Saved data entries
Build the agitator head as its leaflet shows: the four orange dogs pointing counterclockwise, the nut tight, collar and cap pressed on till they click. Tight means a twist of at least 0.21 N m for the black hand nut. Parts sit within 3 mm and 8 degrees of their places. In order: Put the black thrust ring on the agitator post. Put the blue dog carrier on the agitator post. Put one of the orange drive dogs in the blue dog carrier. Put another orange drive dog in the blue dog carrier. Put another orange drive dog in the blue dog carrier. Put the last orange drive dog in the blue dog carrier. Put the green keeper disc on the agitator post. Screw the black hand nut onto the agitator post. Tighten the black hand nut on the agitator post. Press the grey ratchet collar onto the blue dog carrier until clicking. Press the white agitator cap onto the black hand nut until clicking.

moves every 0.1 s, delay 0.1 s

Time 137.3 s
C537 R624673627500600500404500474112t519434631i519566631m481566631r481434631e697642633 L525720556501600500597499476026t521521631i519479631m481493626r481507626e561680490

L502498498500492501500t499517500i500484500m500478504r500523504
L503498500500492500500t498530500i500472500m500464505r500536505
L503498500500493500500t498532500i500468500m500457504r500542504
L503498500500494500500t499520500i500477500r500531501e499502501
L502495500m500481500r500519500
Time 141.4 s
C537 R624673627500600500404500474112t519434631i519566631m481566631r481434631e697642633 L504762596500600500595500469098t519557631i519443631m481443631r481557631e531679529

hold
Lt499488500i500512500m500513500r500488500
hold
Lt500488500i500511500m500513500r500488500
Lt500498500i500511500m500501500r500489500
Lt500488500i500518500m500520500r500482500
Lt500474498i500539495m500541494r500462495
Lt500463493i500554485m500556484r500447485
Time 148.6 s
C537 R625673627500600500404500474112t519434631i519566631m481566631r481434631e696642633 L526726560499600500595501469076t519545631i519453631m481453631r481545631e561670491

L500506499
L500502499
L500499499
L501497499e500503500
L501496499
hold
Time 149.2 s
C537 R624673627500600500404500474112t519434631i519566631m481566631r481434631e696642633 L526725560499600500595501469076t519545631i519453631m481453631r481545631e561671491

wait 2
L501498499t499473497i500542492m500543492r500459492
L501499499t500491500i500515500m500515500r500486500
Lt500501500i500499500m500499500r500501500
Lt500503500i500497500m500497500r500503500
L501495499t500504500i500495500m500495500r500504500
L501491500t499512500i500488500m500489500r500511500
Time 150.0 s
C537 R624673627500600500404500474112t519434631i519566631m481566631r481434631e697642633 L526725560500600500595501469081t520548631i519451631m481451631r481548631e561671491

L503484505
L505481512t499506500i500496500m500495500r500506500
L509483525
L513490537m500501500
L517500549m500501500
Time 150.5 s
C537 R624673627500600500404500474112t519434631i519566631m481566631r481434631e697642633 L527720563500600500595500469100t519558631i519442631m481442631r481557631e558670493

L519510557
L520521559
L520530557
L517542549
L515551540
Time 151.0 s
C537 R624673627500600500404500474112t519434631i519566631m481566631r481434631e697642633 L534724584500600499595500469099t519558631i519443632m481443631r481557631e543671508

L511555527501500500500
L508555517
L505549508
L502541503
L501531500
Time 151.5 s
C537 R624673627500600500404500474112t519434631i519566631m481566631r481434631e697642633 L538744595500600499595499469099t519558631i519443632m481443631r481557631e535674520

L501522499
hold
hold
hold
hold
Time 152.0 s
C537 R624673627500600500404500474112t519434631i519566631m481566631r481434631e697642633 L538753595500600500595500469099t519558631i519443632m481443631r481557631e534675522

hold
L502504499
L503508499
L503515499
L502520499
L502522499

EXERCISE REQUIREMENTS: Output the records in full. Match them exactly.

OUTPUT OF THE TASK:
Build the agitator head as its leaflet shows: the four orange dogs pointing counterclockwise, the nut tight, collar and cap pressed on till they click. Tight means a twist of at least 0.21 N m for the black hand nut. Parts sit within 3 mm and 8 degrees of their places. In order: Put the black thrust ring on the agitator post. Put the blue dog carrier on the agitator post. Put one of the orange drive dogs in the blue dog carrier. Put another orange drive dog in the blue dog carrier. Put another orange drive dog in the blue dog carrier. Put the last orange drive dog in the blue dog carrier. Put the green keeper disc on the agitator post. Screw the black hand nut onto the agitator post. Tighten the black hand nut on the agitator post. Press the grey ratchet collar onto the blue dog carrier until clicking. Press the white agitator cap onto the black hand nut until clicking.

moves every 0.1 s, delay 0.1 s

Time 137.3 s
C537 R624673627500600500404500474112t519434631i519566631m481566631r481434631e697642633 L525720556501600500597499476026t521521631i519479631m481493626r481507626e561680490

L502498498500492501500t499517500i500484500m500478504r500523504
L503498500500492500500t498530500i500472500m500464505r500536505
L503498500500493500500t498532500i500468500m500457504r500542504
L503498500500494500500t499520500i500477500r500531501e499502501
L502495500m500481500r500519500
Time 141.4 s
C537 R624673627500600500404500474112t519434631i519566631m481566631r481434631e697642633 L504762596500600500595500469098t519557631i519443631m481443631r481557631e531679529

hold
Lt499488500i500512500m500513500r500488500
hold
Lt500488500i500511500m500513500r500488500
Lt500498500i500511500m500501500r500489500
Lt500488500i500518500m500520500r500482500
Lt500474498i500539495m500541494r500462495
Lt500463493i500554485m500556484r500447485
Time 148.6 s
C537 R625673627500600500404500474112t519434631i519566631m481566631r481434631e696642633 L526726560499600500595501469076t519545631i519453631m481453631r481545631e561670491

L500506499
L500502499
L500499499
L501497499e500503500
L501496499
hold
Time 149.2 s
C537 R624673627500600500404500474112t519434631i519566631m481566631r481434631e696642633 L526725560499600500595501469076t519545631i519453631m481453631r481545631e561671491

wait 2
L501498499t499473497i500542492m500543492r500459492
L501499499t500491500i500515500m500515500r500486500
Lt500501500i500499500m500499500r500501500
Lt500503500i500497500m500497500r500503500
L501495499t500504500i500495500m500495500r500504500
L501491500t499512500i500488500m500489500r500511500
Time 150.0 s
C537 R624673627500600500404500474112t519434631i519566631m481566631r481434631e697642633 L526725560500600500595501469081t520548631i519451631m481451631r481548631e561671491

L503484505
L505481512t499506500i500496500m500495500r500506500
L509483525
L513490537m500501500
L517500549m500501500
Time 150.5 s
C537 R624673627500600500404500474112t519434631i519566631m481566631r481434631e697642633 L527720563500600500595500469100t519558631i519442631m481442631r481557631e558670493

L519510557
L520521559
L520530557
L517542549
L515551540
Time 151.0 s
C537 R624673627500600500404500474112t519434631i519566631m481566631r481434631e697642633 L534724584500600499595500469099t519558631i519443632m481443631r481557631e543671508

L511555527501500500500
L508555517
L505549508
L502541503
L501531500
Time 151.5 s
C537 R624673627500600500404500474112t519434631i519566631m481566631r481434631e697642633 L538744595500600499595499469099t519558631i519443632m481443631r481557631e535674520

L501522499
hold
hold
hold
hold
Time 152.0 s
C537 R624673627500600500404500474112t519434631i519566631m481566631r481434631e697642633 L538753595500600500595500469099t519558631i519443632m481443631r481557631e534675522

hold
L502504499
L503508499
L503515499
L502520499
L502522499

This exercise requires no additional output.